続・スバルよ変われ(前編)――STI社長インタビュー:池田直渡「週刊モータージャーナル」(1/5 ページ)
スバルの問題点を指摘した記事『スバルよ変われ』。そこで書いた「安全と愉しさ」だけでもなく、スバルの中期経営計画(中経)についても疑義があった。それは手の内を何も明かさない中経に何の意味があるかという疑問だ。スバルはもっと情報を開示し、スバルとはどういう価値を生み出す会社なのか。
2月18日、筆者は、スバルの問題点を指摘した『スバルよ変われ』という記事を掲載した。
完成検査問題以降、スバルが立て続けに直面した不適切な問題の根底に何があるかについて考察した記事である。論旨としては「安心と愉しさ」とスバルは言うが、それが具体的に何を意味し、どういう技術で実現できるかを十分に説明していない。それではただのスローガンではないかというものだ。それに続いて、実際におかしな部分と、同様の問題について、ポルシェやトヨタやマツダがどうアプローチしているかについて解説した。

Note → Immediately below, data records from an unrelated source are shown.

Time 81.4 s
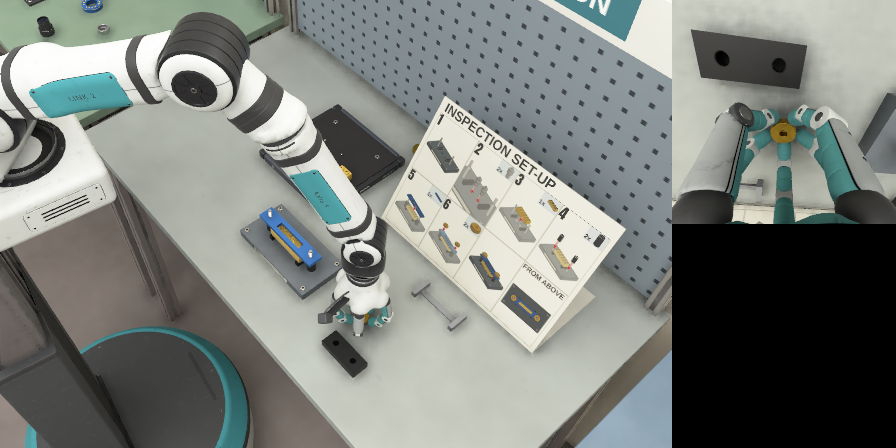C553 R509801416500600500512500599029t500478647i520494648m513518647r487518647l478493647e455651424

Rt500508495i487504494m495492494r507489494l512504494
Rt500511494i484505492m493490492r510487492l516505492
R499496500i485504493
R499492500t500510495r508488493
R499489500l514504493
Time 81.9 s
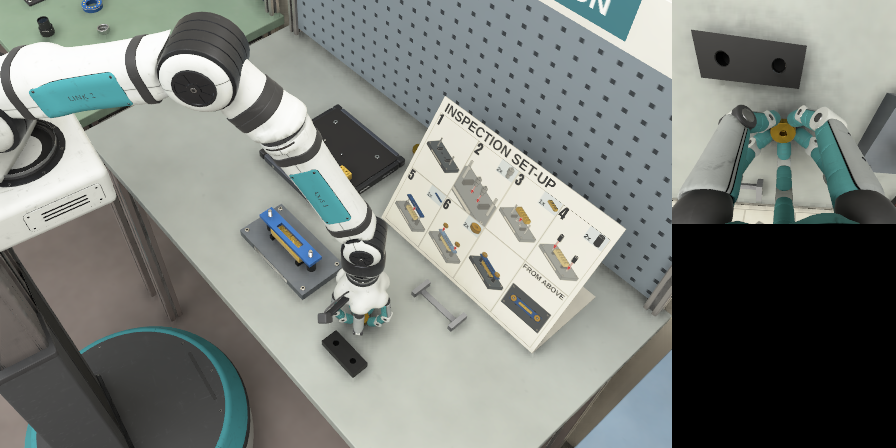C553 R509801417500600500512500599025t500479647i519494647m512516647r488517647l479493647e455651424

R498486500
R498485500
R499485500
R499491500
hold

筆者は、かつて先輩から「批判記事は愛か怒りで書くべきだ。おちょくったり、批判者としての自分を引き立てるための記事は絶対に書いてはいけない」と教わった。
もちろん誠意を込めて書いたつもりだが、おそらく厳しい反論が主にスバリストから殺到するだろうと覚悟していた。しかし予想に反して、反論は少なく、むしろ同意の声を多くいただいた。
それはスバル社内でも同様だった様子で、ありがたいことに社内でも「よくぞ書いてくれた」と言う声が多かったとのことだ。

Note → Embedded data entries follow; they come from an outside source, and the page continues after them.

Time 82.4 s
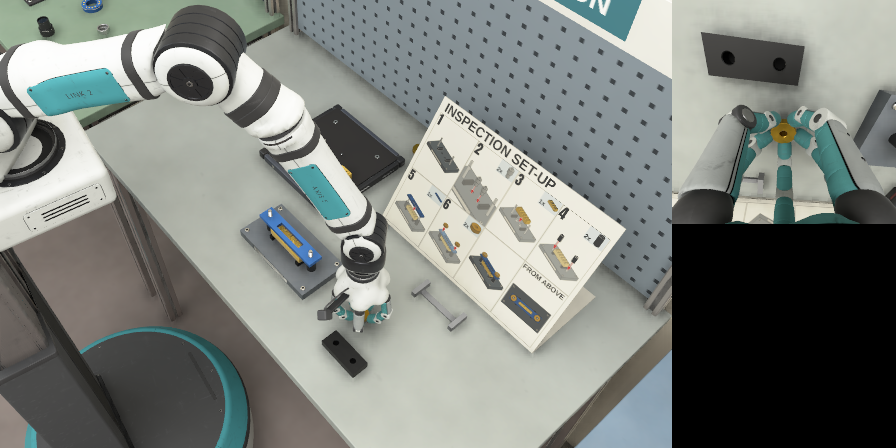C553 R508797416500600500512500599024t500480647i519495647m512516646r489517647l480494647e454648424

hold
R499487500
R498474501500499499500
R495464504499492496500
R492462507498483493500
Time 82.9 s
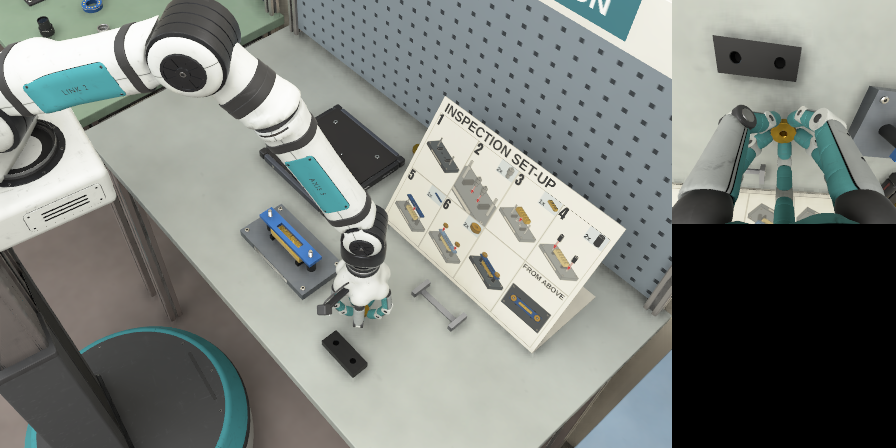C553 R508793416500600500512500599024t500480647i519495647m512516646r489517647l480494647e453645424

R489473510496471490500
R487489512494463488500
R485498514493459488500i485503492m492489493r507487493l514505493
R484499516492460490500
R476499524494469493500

スバルは、筆者の疑問に答えるべく、STI社長兼スバル技監である平川良夫氏へのインタビューをセッティングしてくれた。なお平川氏は、取材後の4月1日の異動で、スバル技監兼STI技術顧問になった。
テーマはもちろん、『スバルよ変われ』で指摘した「安心と愉しさ」が中心だ。そしてもう一つ。スバルの中期経営計画(中経)についても疑義があった。それは手の内を何も明かさない中経に何の意味があるかという疑問だ。スバルはもっと情報を開示し、スバルとはどういう価値を生み出す会社なのかを明らかにしていくべきだと思う。